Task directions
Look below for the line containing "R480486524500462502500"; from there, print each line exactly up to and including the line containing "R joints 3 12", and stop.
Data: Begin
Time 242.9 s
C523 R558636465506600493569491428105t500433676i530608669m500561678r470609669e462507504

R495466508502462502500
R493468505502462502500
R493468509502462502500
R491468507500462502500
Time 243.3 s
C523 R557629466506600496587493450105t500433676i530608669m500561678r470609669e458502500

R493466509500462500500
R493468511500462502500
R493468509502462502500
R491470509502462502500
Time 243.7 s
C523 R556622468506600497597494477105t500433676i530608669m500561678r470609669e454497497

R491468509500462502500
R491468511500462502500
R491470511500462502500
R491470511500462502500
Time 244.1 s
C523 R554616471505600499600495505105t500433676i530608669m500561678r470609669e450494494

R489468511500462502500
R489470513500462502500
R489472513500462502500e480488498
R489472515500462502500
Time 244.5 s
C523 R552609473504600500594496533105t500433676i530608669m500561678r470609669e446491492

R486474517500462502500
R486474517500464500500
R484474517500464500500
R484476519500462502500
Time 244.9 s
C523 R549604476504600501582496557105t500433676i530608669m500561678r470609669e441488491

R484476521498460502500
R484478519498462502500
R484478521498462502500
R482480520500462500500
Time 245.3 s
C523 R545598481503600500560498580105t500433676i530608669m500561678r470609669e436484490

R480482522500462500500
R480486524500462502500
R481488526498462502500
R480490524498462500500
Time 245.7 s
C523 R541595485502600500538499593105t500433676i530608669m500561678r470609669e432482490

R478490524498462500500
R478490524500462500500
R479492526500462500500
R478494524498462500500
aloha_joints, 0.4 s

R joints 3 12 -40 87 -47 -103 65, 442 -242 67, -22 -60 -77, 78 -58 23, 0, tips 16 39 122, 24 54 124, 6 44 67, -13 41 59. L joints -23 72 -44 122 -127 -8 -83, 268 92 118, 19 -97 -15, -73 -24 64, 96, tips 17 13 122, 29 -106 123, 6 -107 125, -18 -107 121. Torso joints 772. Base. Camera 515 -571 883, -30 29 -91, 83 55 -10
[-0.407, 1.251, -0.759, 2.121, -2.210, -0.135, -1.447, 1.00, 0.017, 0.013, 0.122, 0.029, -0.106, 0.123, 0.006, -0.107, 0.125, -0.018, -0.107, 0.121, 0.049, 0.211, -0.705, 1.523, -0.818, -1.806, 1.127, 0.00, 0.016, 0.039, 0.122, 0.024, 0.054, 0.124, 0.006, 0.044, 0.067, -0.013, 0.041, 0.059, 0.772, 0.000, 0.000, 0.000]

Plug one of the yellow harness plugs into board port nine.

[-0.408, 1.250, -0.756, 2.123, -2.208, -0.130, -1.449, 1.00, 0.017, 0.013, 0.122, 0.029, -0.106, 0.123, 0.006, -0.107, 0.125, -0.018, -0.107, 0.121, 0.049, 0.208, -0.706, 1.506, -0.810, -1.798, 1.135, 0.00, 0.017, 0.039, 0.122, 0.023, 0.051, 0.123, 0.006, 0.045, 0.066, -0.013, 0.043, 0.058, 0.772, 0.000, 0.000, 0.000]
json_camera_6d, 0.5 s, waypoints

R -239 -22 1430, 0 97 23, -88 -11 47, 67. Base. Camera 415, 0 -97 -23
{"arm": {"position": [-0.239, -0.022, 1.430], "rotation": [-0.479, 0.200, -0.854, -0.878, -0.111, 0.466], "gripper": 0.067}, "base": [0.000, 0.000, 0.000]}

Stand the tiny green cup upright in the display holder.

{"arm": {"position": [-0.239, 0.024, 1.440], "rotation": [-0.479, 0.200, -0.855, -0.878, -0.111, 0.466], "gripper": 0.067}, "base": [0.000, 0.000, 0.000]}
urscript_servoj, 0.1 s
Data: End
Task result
R480486524500462502500
R481488526498462502500
R480490524498462500500
Time 245.7 s
C523 R541595485502600500538499593105t500433676i530608669m500561678r470609669e432482490

R478490524498462500500
R478490524500462500500
R479492526500462500500
R478494524498462500500
aloha_joints, 0.4 s

R joints 3 12 -40 87 -47 -103 65, 442 -242 67, -22 -60 -77, 78 -58 23, 0, tips 16 39 122, 24 54 124, 6 44 67, -13 41 59. L joints -23 72 -44 122 -127 -8 -83, 268 92 118, 19 -97 -15, -73 -24 64, 96, tips 17 13 122, 29 -106 123, 6 -107 125, -18 -107 121. Torso joints 772. Base. Camera 515 -571 883, -30 29 -91, 83 55 -10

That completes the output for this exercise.